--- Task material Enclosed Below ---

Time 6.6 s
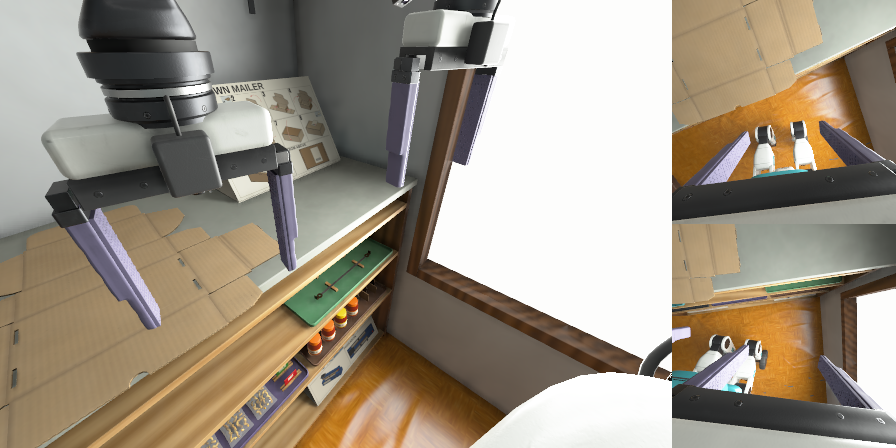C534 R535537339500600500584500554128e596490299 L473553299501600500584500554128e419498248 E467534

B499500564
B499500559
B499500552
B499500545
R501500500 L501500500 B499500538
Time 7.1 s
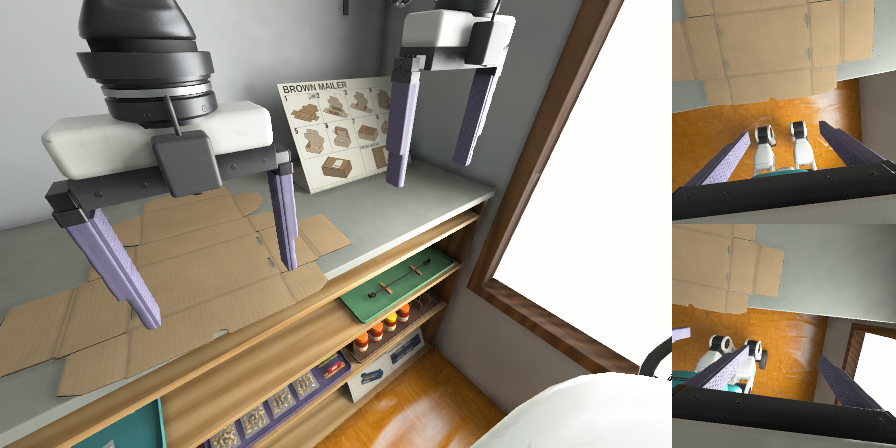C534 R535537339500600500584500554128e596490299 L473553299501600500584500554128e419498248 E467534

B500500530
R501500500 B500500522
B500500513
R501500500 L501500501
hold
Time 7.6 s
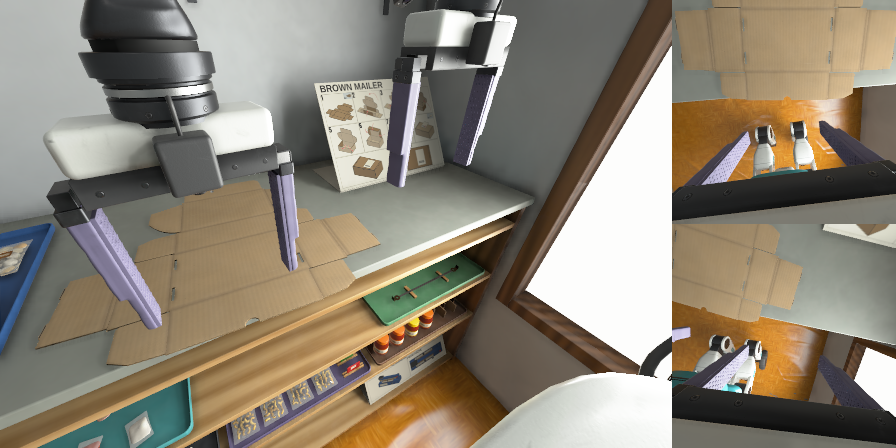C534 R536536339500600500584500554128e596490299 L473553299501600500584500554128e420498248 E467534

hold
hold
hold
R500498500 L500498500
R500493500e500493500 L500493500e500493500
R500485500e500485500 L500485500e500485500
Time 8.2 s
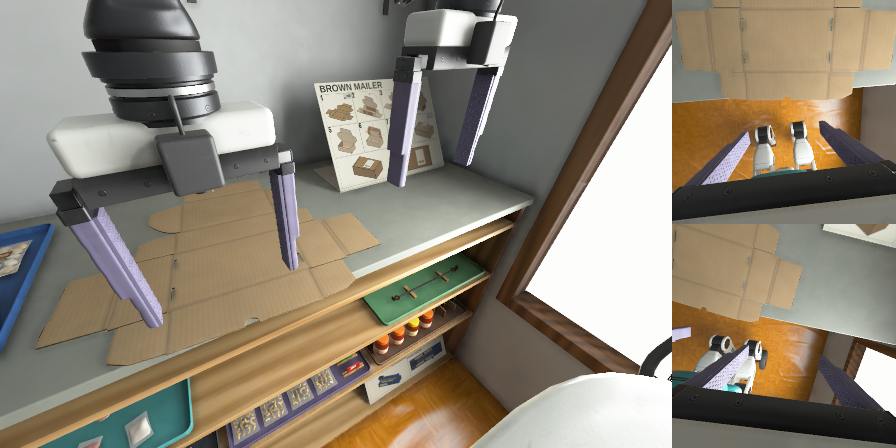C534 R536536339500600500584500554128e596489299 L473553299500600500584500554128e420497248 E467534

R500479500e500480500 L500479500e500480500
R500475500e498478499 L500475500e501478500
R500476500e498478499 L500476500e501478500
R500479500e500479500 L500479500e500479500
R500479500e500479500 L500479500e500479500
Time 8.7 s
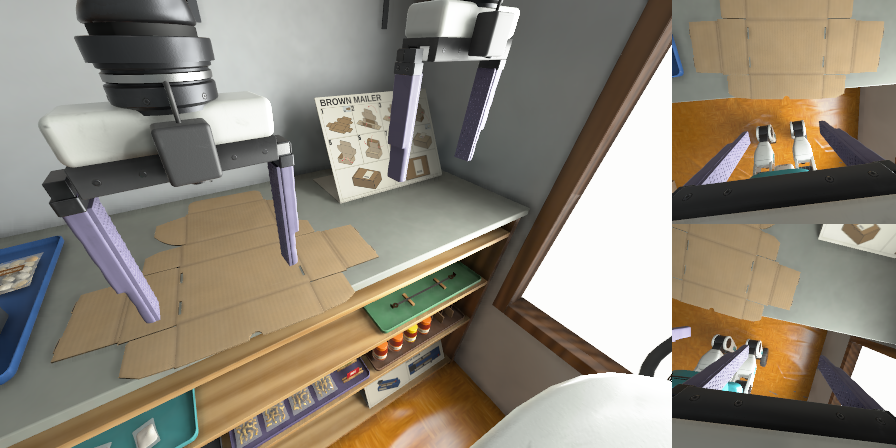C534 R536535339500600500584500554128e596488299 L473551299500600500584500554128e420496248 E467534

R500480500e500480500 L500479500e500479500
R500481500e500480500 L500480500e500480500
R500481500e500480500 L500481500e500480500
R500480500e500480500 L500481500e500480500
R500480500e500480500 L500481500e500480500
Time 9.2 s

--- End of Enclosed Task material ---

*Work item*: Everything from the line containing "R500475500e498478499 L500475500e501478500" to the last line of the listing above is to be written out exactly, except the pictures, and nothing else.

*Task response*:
R500475500e498478499 L500475500e501478500
R500476500e498478499 L500476500e501478500
R500479500e500479500 L500479500e500479500
R500479500e500479500 L500479500e500479500
Time 8.7 s
C534 R536535339500600500584500554128e596488299 L473551299500600500584500554128e420496248 E467534

R500480500e500480500 L500479500e500479500
R500481500e500480500 L500480500e500480500
R500481500e500480500 L500481500e500480500
R500480500e500480500 L500481500e500480500
R500480500e500480500 L500481500e500480500
Time 9.2 s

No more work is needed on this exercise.